SSIII-100, SSIII-200 and SSIII-300
Source
E.coli
Concentration
200 u/μl
Storage Buffer
20 mM Tris-HCl (pH 7.5), 1 mM DTT, 0.05% (v/v)Triton X-100, 0.1 mM EDTA, 0.1 M NaCl and 50% (v/v) glycerol.
Reaction Buffer (5x)
250 mM Tris-HCl (pH 8.3), 375 mM KCl, 15 mM MgCl2, and 50 mM DTT
Unit Definition
One unit of the enzyme incorporates 1 nmole of dTTP into acid-precipitable material in 10 minutes at 37˚C using poly (A):oligo (dT)25 as template-primer.
Quality Control
This enzyme has passed the quality control assays: SDS-PAGE analysis for purity, functional absence of endonuclease activities, functional absence of exonuclease activities, functional absence of protease activity.

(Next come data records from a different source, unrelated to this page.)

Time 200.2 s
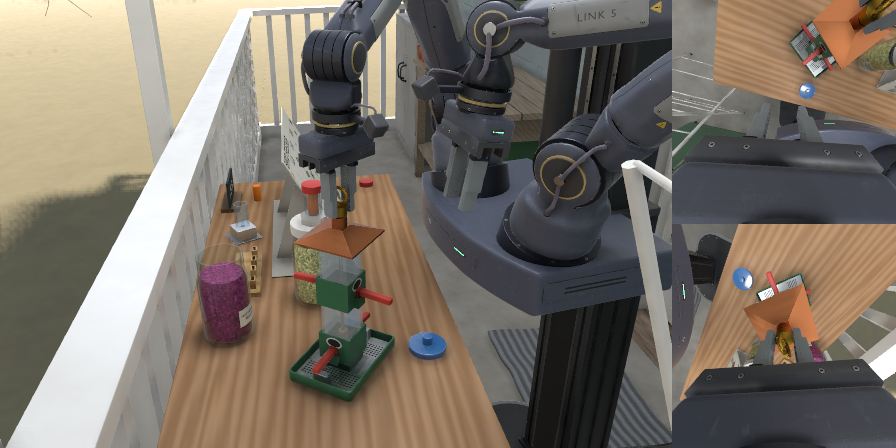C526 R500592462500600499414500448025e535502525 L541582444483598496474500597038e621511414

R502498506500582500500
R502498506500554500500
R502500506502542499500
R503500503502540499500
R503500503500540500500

Storage and Handling: -20° C
Protocol
First-Strand cDNA Synthesis
Materials to Be Supplied by the User
The following procedure uses 10 pg to 5 µg of total RNA or 10 pg to 500 ng of mRNA.
Note: The 5X Reaction Buffer is compatible with enzymes used in a number of downstream applications. Typically there is no need for phenol extractions or ethanol precipitations using this protocol before any PCR amplification.